Today scalar loop reductions are recognized in IR through the LoopUtils isReductionPHI utility, and this creates a recurrence descriptor after doing some analysis. The descriptor gives us information about what kind of reduction it is, e.g. int add, int or, fp add, fp mul, minmax etc)

The vectorizer generates vector versions of these as a final reducing step after the vector loop body, doing a tree reduction across all the lanes. This has multiple disadvantages in being complex and difficult to generate for other passes in LLVM and front-ends. The reduction using shuffles then have to be matched in the backend. For ARM’s Scalable Vector Extensions (SVE), there are some more fundamental reasons that requires us to move away from this approach;

	1) As our vector lengths are unknown at compile time (and also not a power of 2), we cannot generate the same reduction IR pattern as other targets. We need a direct IR representation of the reduction in order to vectorize them. SVE also contains strict ordering FP reductions, which cannot be done using the tree-reduction.
	2) That we can use reduction intrinsics to implement our proposed SVE "test" instruction, intended to check whether a property of a predicate, {first,last,any,all}x{true,false} holds. Without any ability to express reductions as intrinsics, we need a separate instruction for the same reasons as described for regular reductions.
	3) Other, non-vectorizer, users or LLVM that may want to generate vector code themselves. Front-ends which want to do this currently must deal with the difficulties of generating the tree shuffle pattern to ensure that they're matched to efficient instructions later.

Proposal
========

We propose to introduce the following reduction intrinsics as a starting point:
int_vector_reduce_add(vector_src)
int_vector_reduce_fadd(vector_src)
int_vector_reduce_and(vector_src)
int_vector_reduce_or(vector_src)
int_vector_reduce_eor(vector_src)
int_vector_reduce_mul(vector_src)

These intrinsics do not do any type promotion of the scalar result. Architectures like SVE which can do type promotion and reduction in a single instruction can pattern match the promote->reduce sequence.

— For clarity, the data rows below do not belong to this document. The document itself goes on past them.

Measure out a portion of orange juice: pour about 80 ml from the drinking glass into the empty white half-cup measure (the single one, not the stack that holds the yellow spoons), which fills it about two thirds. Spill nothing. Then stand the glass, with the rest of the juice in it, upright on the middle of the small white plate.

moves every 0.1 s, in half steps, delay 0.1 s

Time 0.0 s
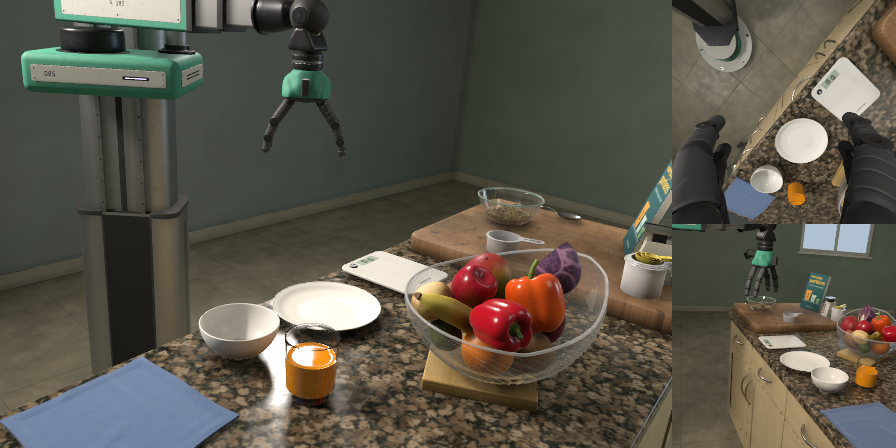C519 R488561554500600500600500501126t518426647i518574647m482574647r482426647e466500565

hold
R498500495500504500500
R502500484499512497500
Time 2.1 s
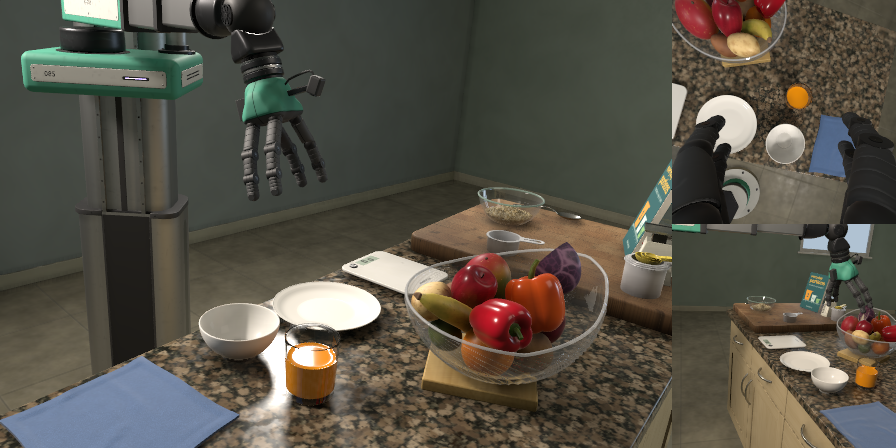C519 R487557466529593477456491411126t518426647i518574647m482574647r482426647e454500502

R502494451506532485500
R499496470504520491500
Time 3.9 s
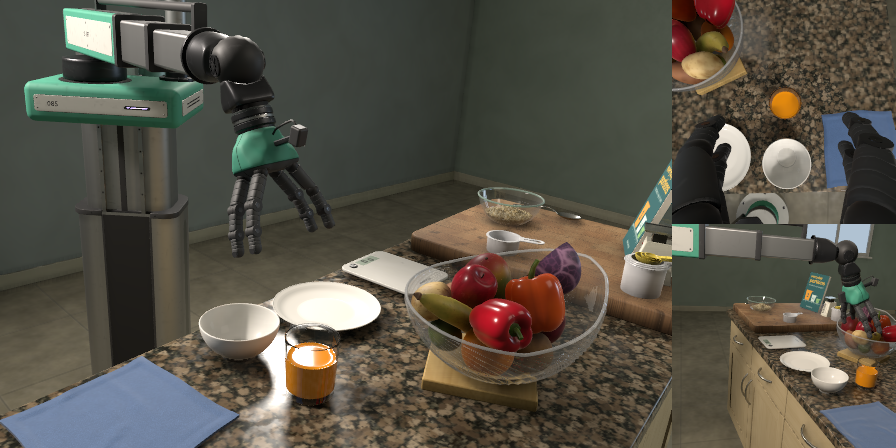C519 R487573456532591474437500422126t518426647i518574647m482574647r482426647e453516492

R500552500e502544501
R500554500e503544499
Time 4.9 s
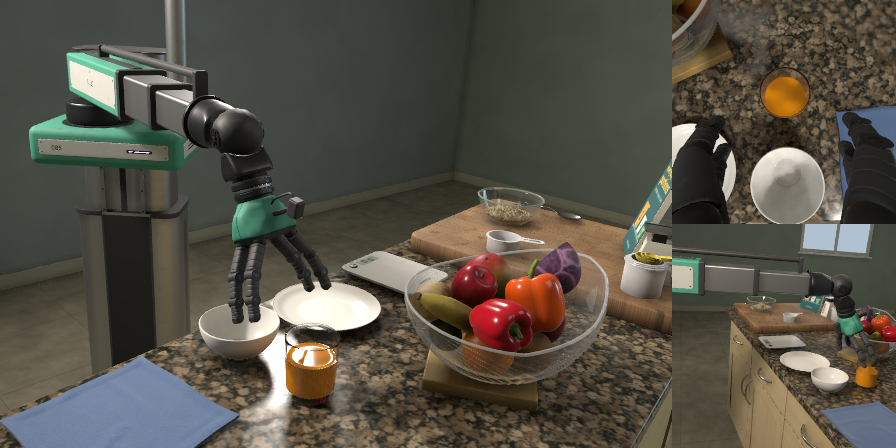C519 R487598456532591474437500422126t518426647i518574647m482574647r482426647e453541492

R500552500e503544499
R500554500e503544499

And for minmax recurrence types, we have:
int_vector_reduce_smax(vector_src)
int_vector_reduce_smin(vector_src)
int_vector_reduce_umax(vector_src)
int_vector_reduce_umin(vector_src)
int_vector_reduce_fmin(vector_src, i32 NoNaNs)
int_vector_reduce_fmax(vector_src, i32 NoNaNs)

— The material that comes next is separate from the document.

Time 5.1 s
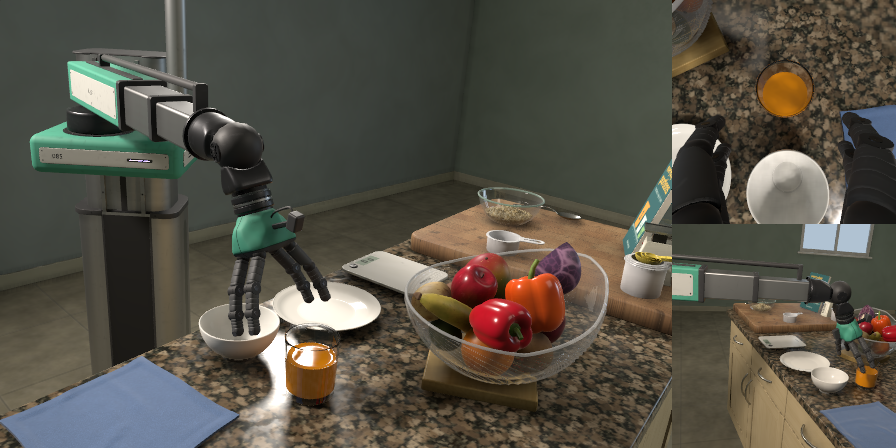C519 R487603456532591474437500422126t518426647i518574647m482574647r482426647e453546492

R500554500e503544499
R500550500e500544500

These reduction operations can be mapped from the recurrence kinds defined in LoopUtils, however any front-end or pass in LLVM may use them.

Predication
===========

We have multiple options for expressing vector predication in reductions:
	1. The first is to simply add a predicate operand to the intrinsics, and require that targets without predication explicitly pattern match for an all-true predicate in order to select hardware instructions.
	2. The second option is to mask out inactive lanes in the input vector by using a select between the input, and a vector splat of the reduction's identity values, e.g. 0.0 for fp-add.

We believe option 2 will be sufficient for predication capable architectures, while keeping the intrinsics definitions simple and minimal. If there are targets for which the identity value for a reduction is different, then we could use an IR constant to express this in a generic way.

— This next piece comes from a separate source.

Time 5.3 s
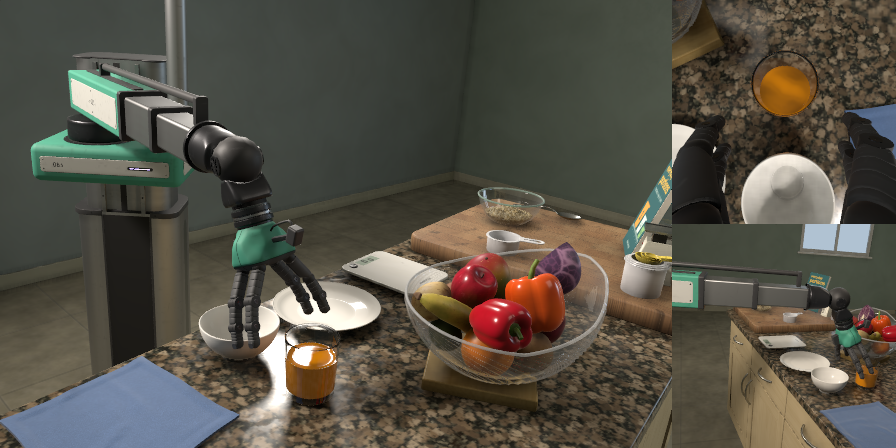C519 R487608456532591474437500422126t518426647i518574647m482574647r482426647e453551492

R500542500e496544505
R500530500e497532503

All the intrinsics above take a single vector operand and reduce to a scalar of the same type as the vector element.

Ordered reductions
===================

SVE introduces the capability to execute reductions while maintaining the sequential order, as a result it can vectorize floating point addition reductions without requiring fast-math to be enabled. This uses a different approach to the fast reductions; instead of doing a partial reduction in the vector loop body and a final reduce to scalar in the loop exit block, we reduce to a scalar on every iteration in the vector loop. This requires an extra scalar accumulator operand to be passed into the reduction intrinsic. We propose a generic intrinsics to handle this as well:

int_vector_reduce_ordered_fadd([float|double] %acc, <vec [float|double]> %input)

We can use the same select-on-input predication scheme with these as we do with the normal reductions.

Prototype patches
=================

I've developed some initial patches as a proof of concept that should allow targets to opt in to using these new reductions with fairly minimal effort. The patches enable the use of generic reduction intrinsics for the AArch64 target, and as far as I can tell don't affect codegen in any way. The AArch64 patch cleans up a lot of the old code which was written specifically to match various forms of the log2 shuffle pattern, and therefore the tests are significantly reduced in size.

The target independent changes introduce a new transitional API documented below, by moving some duplicated code into VectorUtils (to generate shuffle patterns for targets which don't opt-in). Some basic legalization is implemented, but only enough to support the cases required by AArch64, there may be some things I've missed that are exposed by other targets.

Transitional API
================

To support both the old-style tree reduction patterns and the new intrinsics for clients, we can use a generalization of the TTI call we introduce in our SVE patches.

We could provide something like:

bool TargetTransformInfo::useReductionIntrinsic(unsigned Opcode, Type *Ty,
                                                bool IsMaxOp, bool IsSigned,
                                                bool NoNaN)

In the prototype patch, I've created two separate ways to generate reductions from an IR generator's perspective, depending on whether the client has a reduction descriptor (obtained from a LoopUtils analysis of the loop's PHIs). If we want to generate from a descriptor:
Value *llvm::createTargetReduction(IRBuilder<> &Builder,
                                   const TargetTransformInfo *TTI,
                                   RecurrenceDescriptor &Desc, Value *Src,
                                   bool InOrder, bool NoNaN)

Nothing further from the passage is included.